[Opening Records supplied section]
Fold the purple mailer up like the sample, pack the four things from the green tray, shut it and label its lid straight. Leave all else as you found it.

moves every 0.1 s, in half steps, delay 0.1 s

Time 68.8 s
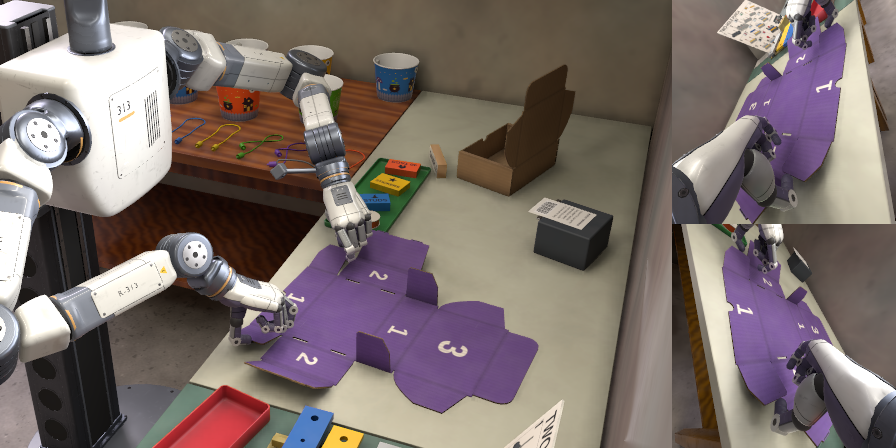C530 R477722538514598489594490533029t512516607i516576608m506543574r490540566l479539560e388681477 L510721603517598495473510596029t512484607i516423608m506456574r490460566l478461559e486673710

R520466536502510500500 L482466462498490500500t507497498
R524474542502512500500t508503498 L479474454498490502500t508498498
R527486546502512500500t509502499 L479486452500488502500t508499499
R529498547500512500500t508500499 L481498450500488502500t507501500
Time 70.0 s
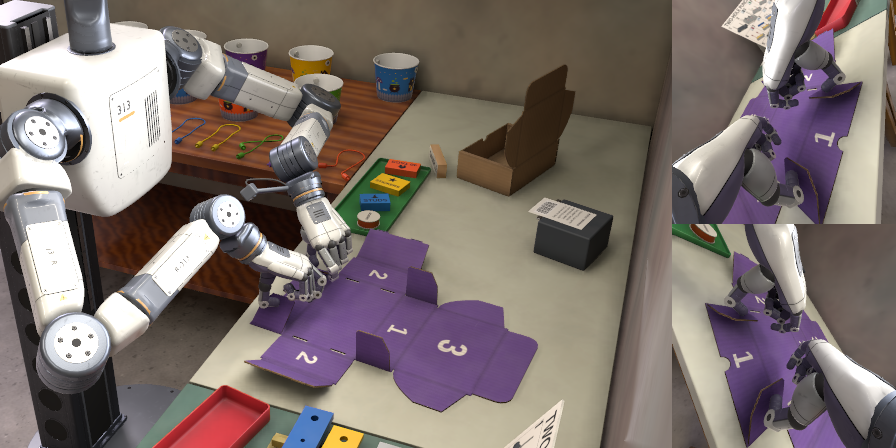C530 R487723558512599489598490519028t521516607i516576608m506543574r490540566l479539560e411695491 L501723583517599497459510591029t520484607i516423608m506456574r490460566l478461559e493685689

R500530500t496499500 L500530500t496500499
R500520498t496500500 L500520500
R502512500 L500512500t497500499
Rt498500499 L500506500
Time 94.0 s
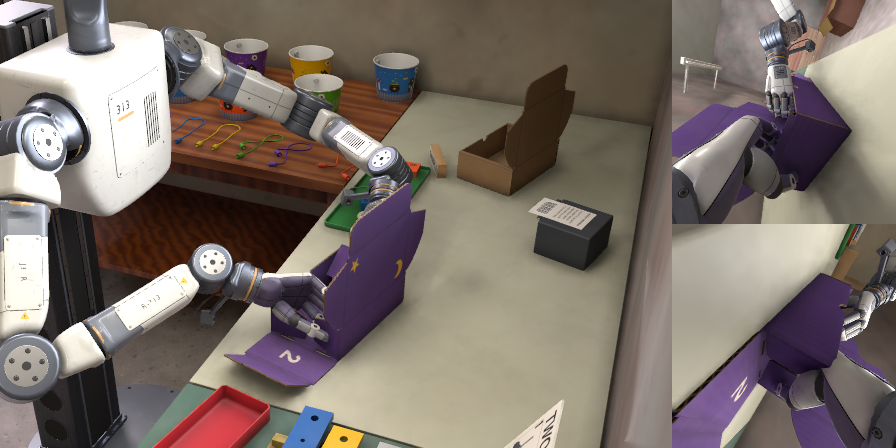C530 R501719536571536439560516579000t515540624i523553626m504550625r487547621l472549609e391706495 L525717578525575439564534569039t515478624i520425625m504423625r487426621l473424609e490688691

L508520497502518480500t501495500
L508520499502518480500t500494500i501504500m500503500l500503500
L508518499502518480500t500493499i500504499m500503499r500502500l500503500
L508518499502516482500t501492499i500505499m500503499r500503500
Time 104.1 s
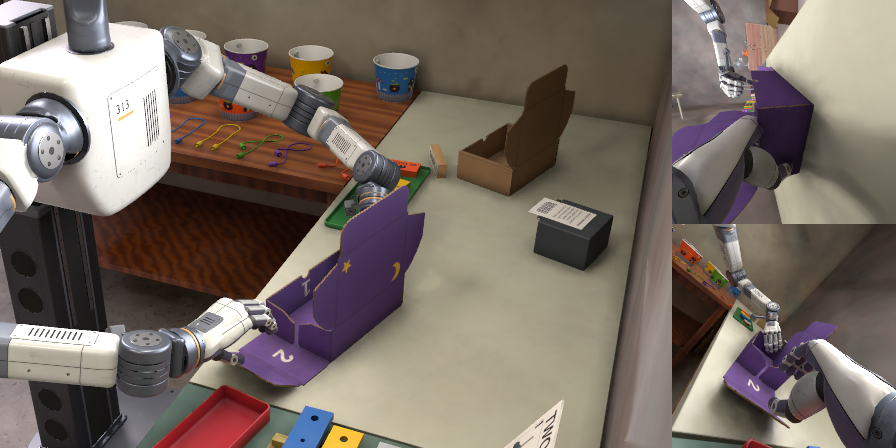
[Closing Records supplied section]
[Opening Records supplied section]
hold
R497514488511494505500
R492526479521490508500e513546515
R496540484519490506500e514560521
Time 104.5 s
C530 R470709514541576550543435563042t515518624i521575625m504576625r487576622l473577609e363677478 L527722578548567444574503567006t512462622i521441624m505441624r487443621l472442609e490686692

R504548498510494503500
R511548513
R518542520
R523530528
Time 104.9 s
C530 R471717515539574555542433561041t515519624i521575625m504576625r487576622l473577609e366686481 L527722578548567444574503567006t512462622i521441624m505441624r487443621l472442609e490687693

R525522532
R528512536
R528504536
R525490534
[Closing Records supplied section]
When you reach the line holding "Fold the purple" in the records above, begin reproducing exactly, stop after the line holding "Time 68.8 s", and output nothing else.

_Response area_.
Fold the purple mailer up like the sample, pack the four things from the green tray, shut it and label its lid straight. Leave all else as you found it.

moves every 0.1 s, in half steps, delay 0.1 s

Time 68.8 s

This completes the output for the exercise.